There’s an energy, though, nudging feelings in a particular direction. It’s
unclear what that direction is, and it’s entirely possible that it leads, in a
circle, back to self. It’s worth examination, though. At least I think it is.
Perhaps
clearer than anything lies the undeniable difference between need and want.
There’s no
need for union, even if it sometimes feels like there is. There is, however,
want for connection. In everyone. And that want is almost always certain to
bare union, even if only for a moment. There’s the need for standing ground,
for being protective, for maybe sheltering that vulnerability. And at the same time there’s
the want of new experience, even if only a teaspoon at a time. The need for
homeostasis presents as a form of self-defeat; taking a chance or making a
gamble threatens to erase the entire blackboard before all of the notes can be
properly penciled.
What, then,
can be made of it all. What, then, is the right -- assuming there is one --
move.
All of this
has spoken to both fence sides. Until now.
Looking through
the chain link, considering hopping the structure can certainly seem like a
rose-colored view. The venture, though, should be given full consideration. An
initial union should be the choice. Knowing whether the heat that radiated from
the side of that copy machine was real or an illusion requires a test drive.
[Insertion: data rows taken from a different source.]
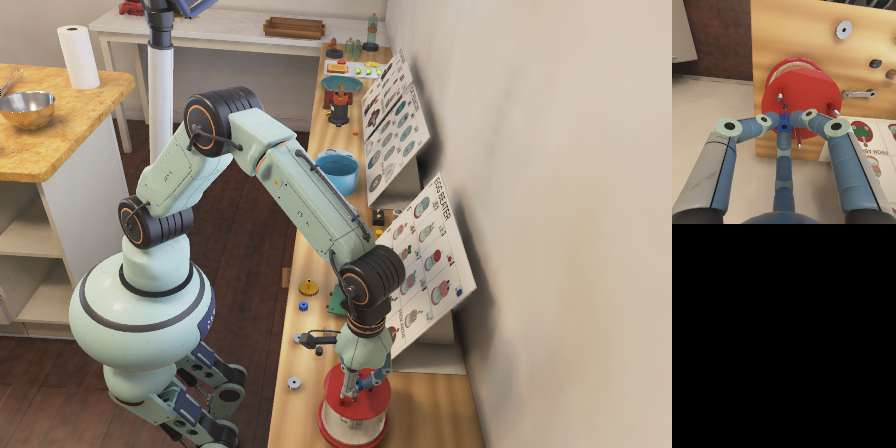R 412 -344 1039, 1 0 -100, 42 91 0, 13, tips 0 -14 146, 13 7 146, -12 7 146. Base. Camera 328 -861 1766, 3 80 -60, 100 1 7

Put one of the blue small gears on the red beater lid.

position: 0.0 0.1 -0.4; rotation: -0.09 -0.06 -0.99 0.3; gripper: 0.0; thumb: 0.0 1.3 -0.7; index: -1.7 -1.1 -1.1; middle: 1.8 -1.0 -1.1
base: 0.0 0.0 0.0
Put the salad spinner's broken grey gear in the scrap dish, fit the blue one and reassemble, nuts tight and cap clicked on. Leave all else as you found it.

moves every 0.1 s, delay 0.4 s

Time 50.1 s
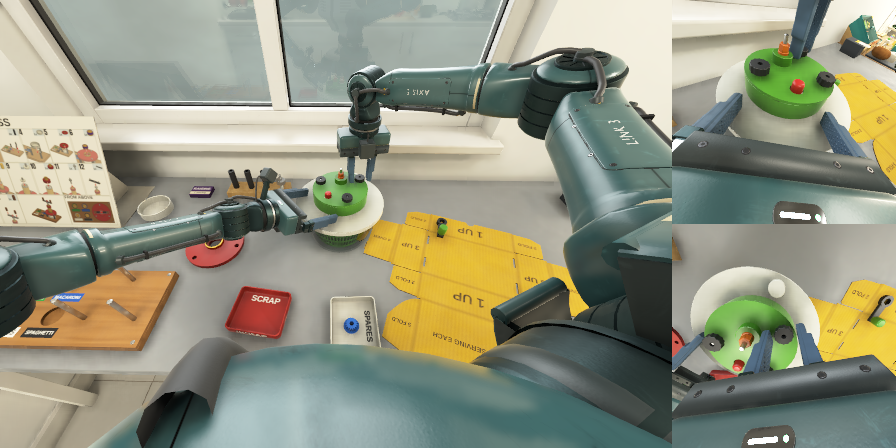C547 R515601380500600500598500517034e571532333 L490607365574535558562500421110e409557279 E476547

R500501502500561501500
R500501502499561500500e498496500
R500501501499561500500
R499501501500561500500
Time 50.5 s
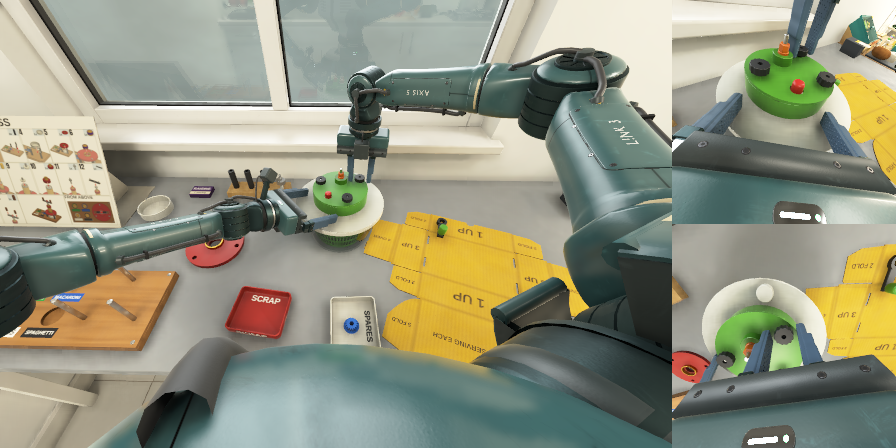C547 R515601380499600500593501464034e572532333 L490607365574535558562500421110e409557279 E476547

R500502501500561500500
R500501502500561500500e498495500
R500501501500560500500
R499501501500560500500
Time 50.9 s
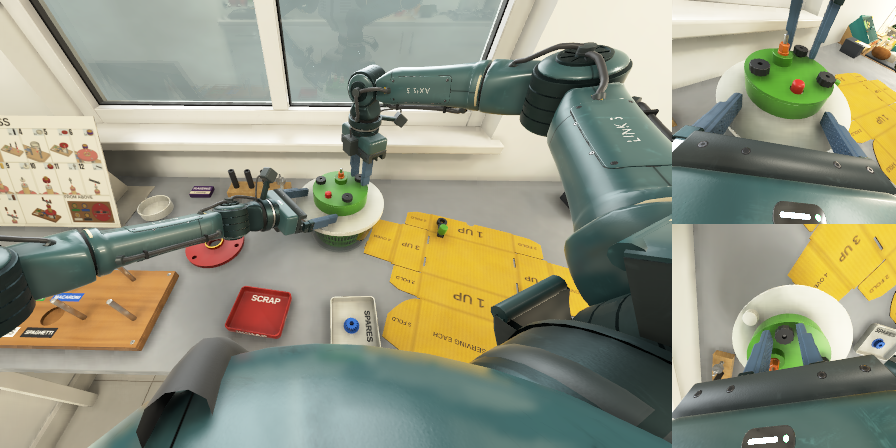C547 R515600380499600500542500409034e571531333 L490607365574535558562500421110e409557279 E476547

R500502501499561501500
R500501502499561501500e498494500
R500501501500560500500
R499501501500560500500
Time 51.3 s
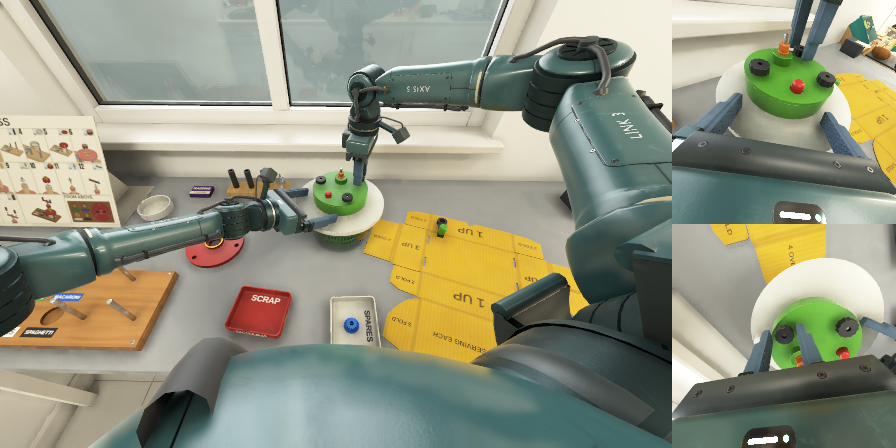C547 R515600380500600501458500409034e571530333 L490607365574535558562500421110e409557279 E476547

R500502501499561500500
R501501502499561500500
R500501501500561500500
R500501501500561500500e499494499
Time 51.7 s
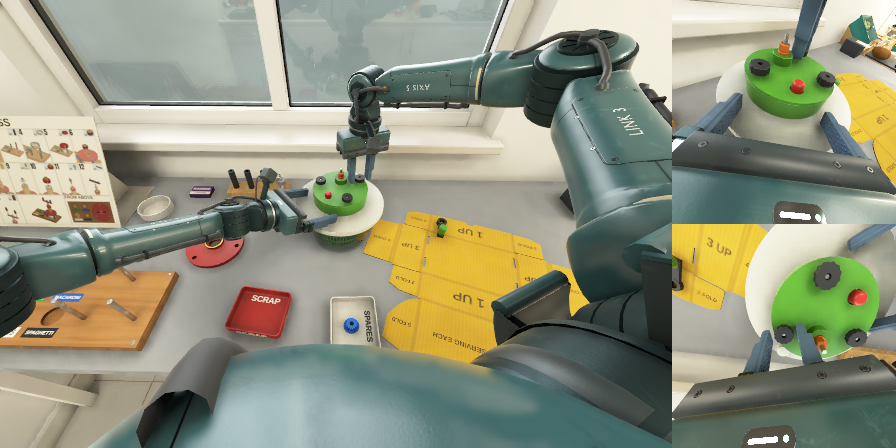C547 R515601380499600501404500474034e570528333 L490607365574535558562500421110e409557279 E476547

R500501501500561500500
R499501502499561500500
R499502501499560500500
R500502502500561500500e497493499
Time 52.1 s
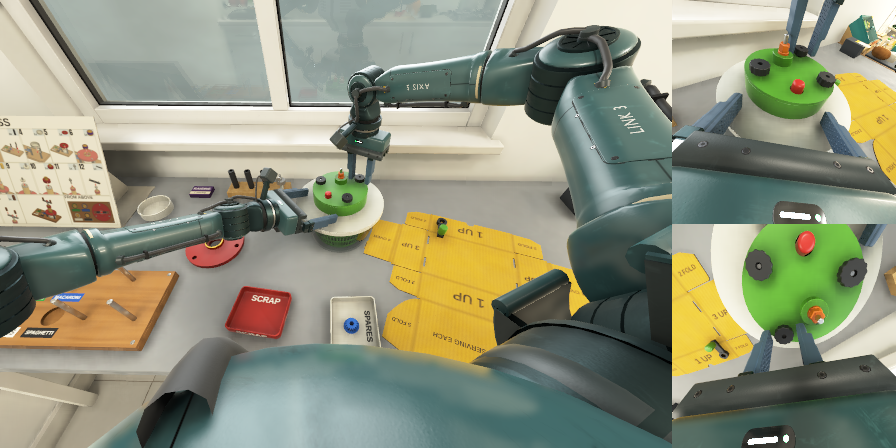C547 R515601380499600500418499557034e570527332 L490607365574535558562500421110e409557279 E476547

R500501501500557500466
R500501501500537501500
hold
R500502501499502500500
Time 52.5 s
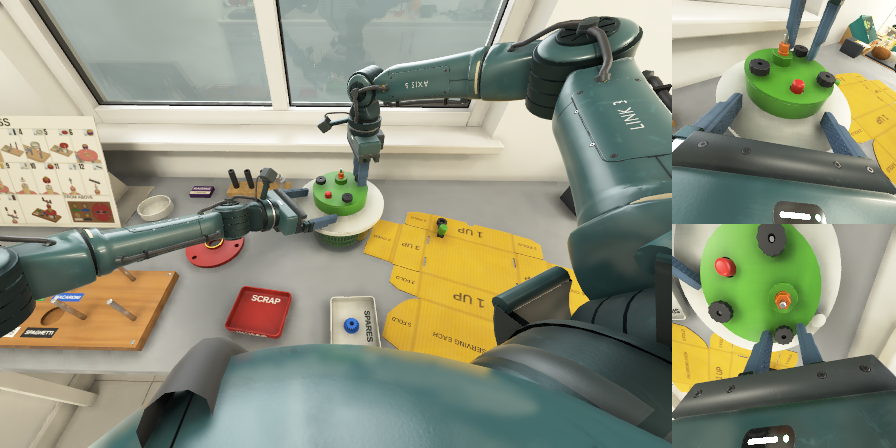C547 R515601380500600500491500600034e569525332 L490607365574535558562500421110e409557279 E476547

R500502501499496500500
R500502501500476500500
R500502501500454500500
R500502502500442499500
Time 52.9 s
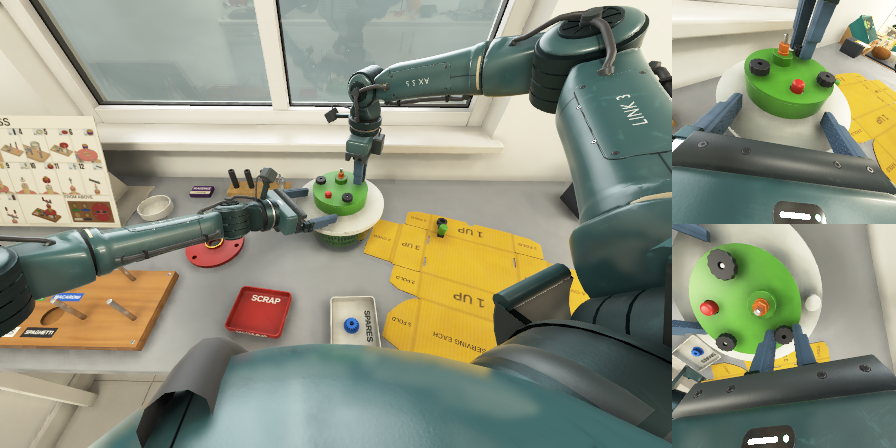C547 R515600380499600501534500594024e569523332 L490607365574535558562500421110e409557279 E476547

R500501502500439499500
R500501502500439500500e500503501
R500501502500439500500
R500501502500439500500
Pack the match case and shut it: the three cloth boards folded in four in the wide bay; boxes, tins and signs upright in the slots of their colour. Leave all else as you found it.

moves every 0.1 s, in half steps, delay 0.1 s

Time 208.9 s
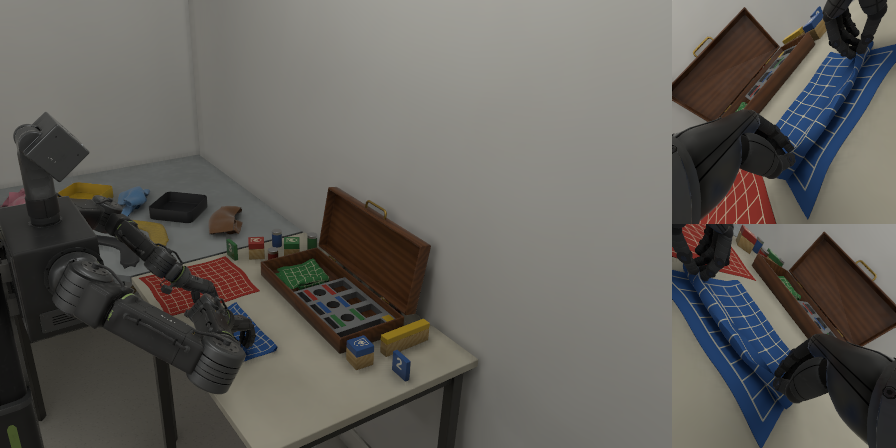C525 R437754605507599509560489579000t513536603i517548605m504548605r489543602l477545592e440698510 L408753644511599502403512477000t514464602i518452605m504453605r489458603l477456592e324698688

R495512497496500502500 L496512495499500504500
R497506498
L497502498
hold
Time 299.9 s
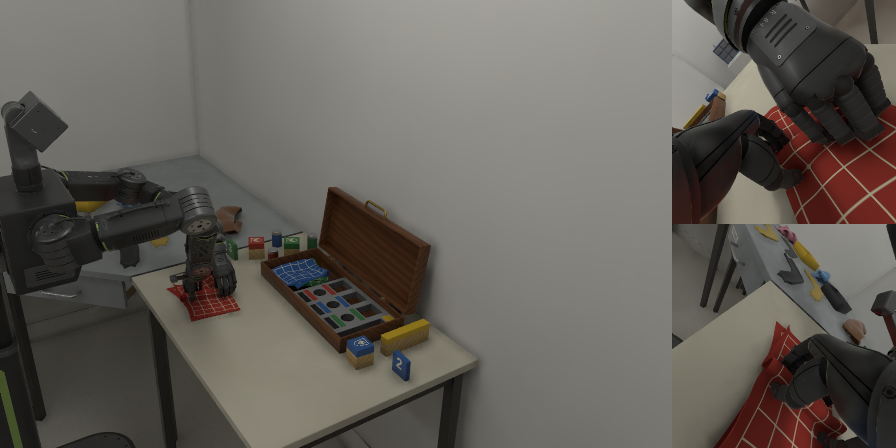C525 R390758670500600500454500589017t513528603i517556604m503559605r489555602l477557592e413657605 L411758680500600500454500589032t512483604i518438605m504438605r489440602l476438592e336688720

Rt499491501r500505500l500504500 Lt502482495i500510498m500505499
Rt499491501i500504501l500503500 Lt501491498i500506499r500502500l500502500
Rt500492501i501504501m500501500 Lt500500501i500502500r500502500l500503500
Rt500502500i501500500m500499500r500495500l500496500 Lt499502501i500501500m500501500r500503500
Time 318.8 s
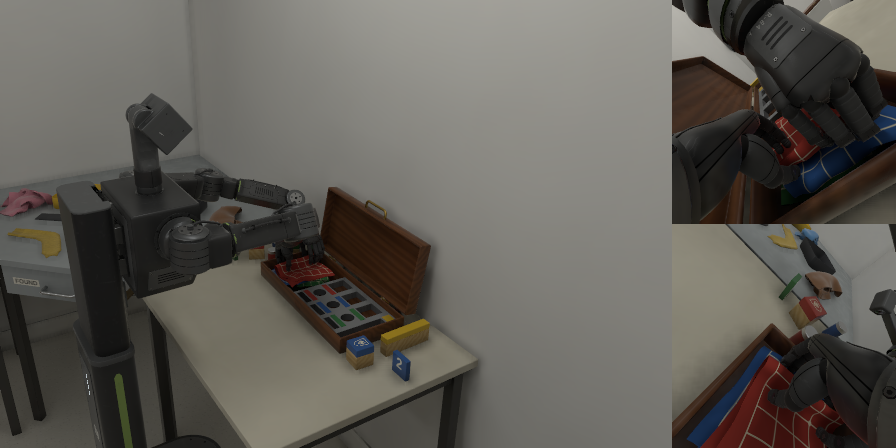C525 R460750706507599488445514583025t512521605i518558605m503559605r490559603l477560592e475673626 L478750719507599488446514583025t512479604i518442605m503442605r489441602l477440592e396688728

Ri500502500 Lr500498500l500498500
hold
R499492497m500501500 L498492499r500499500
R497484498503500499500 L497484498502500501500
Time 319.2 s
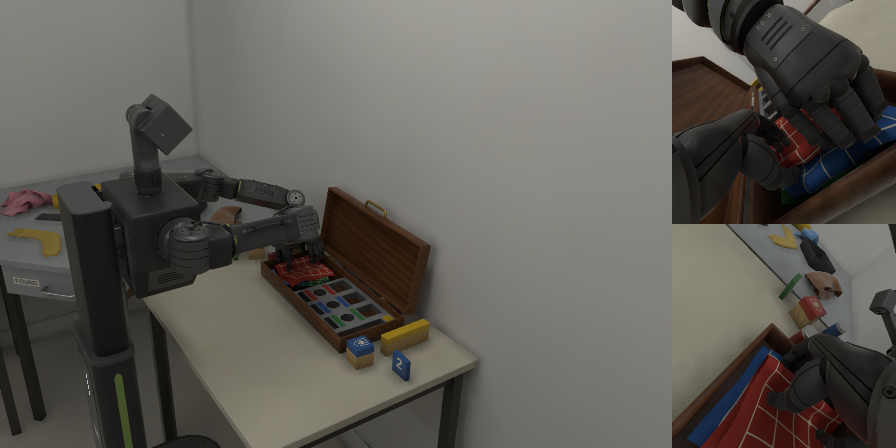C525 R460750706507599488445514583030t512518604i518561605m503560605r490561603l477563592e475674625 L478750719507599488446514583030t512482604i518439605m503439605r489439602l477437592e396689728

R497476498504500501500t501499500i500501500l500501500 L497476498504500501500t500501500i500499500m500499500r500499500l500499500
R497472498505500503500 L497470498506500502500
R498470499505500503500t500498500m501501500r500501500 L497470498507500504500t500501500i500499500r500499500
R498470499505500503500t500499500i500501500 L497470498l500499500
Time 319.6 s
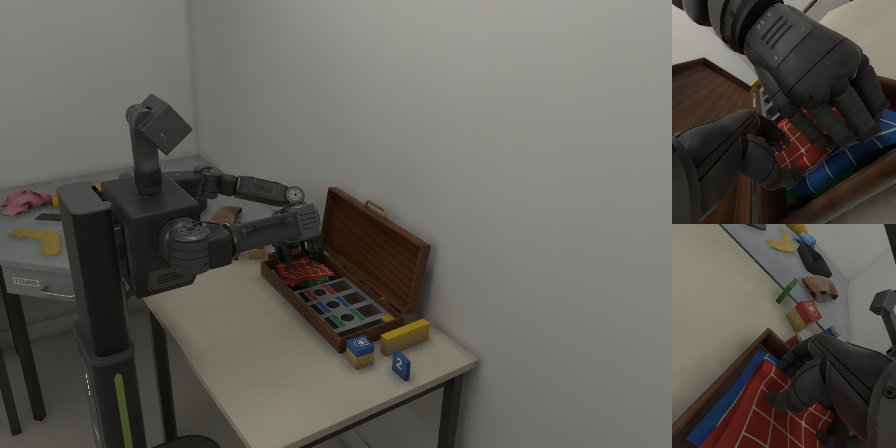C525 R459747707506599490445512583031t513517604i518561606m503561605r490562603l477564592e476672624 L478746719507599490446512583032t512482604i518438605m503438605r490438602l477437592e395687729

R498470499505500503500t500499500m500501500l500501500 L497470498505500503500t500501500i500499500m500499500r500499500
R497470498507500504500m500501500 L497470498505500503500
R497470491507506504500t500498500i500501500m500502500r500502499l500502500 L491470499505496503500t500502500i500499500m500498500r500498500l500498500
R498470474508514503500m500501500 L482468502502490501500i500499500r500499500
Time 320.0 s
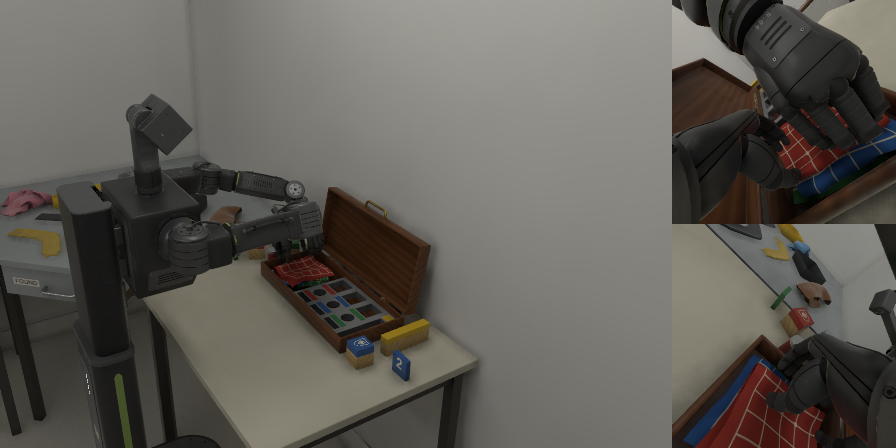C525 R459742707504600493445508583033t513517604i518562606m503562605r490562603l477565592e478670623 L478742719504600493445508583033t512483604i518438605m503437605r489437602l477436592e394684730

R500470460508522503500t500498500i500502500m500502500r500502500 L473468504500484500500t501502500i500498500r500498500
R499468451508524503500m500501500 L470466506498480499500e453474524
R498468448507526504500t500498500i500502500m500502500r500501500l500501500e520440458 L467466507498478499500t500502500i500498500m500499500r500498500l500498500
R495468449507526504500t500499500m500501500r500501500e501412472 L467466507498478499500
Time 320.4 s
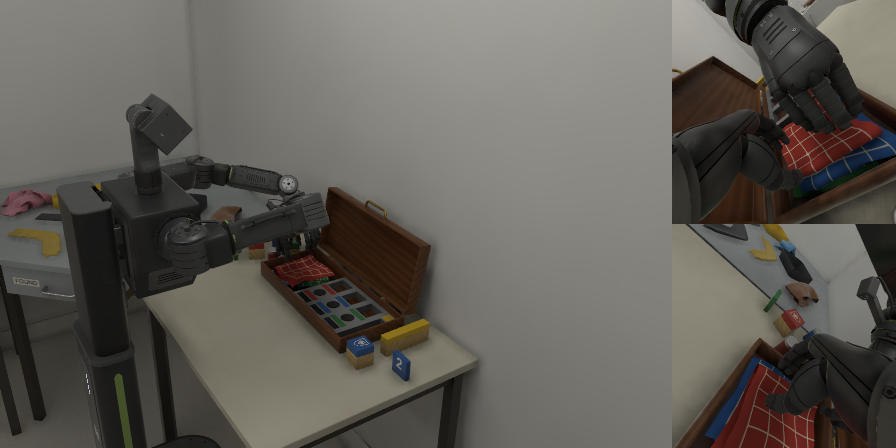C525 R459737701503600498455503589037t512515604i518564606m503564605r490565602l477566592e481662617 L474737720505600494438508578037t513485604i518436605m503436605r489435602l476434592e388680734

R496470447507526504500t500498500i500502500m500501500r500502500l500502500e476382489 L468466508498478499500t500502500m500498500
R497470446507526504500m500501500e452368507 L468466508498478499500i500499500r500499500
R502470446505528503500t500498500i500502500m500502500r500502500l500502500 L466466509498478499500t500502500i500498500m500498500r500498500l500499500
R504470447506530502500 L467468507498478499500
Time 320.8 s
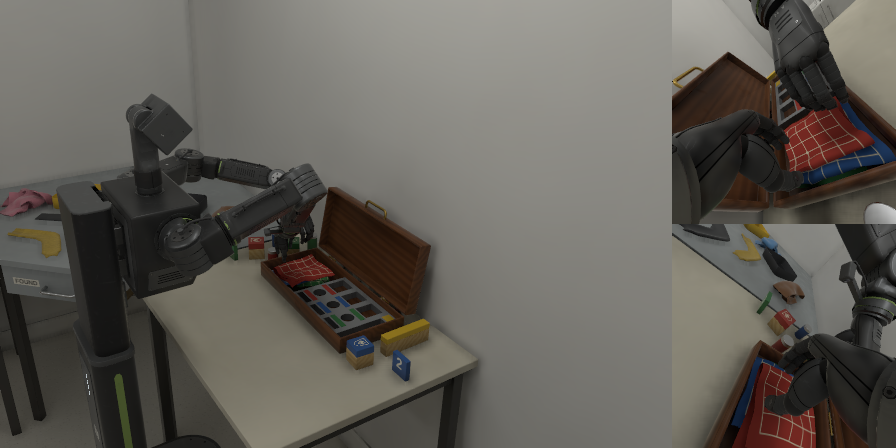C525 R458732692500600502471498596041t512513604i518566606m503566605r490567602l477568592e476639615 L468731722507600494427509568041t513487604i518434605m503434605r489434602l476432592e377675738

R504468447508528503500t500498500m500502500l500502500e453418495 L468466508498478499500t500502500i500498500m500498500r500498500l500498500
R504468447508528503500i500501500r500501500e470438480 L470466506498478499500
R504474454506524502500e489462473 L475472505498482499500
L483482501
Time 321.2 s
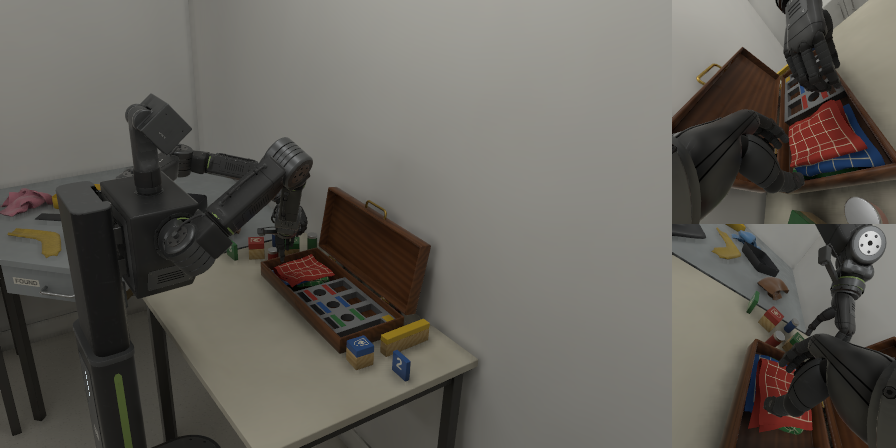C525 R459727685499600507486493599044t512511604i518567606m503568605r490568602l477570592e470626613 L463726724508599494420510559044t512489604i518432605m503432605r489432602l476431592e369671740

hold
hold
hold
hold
Finding out if the emotion -- assuming there was some -- behind those brief, distant
exchanges had roots or not matters. Determining that those pants spoke to me in
real time or in a dream weighs heavily.
It’s
important, I believe, to feel convinced that this is not desperation.
I’ve listened
to the chorus of the cicadas, felt the bitter silence of winter nibble at my
cheek. I know that the sun comes up in the morning, and on some nights the
clouds race across the different weights of sky. I’m good at doing my thing,
with faults, of course.
I’ve tossed
in my sheets with such restlessness that I’m certain my time knocks from the
porch just as I’ve snored loud enough for my children to hear me from down the
hall. I have half of a life ahead of me and I can’t know now or possibly ever
if my best self wears the boots of solitude. What I do know, though, is that my
heart envisions servitude, warmth, and pleasure. Sometimes I picture that very
thing as though from a director’s perspective, slowly zooming in on the
old-time parlor with two chairs facing the brightness of the fireplace.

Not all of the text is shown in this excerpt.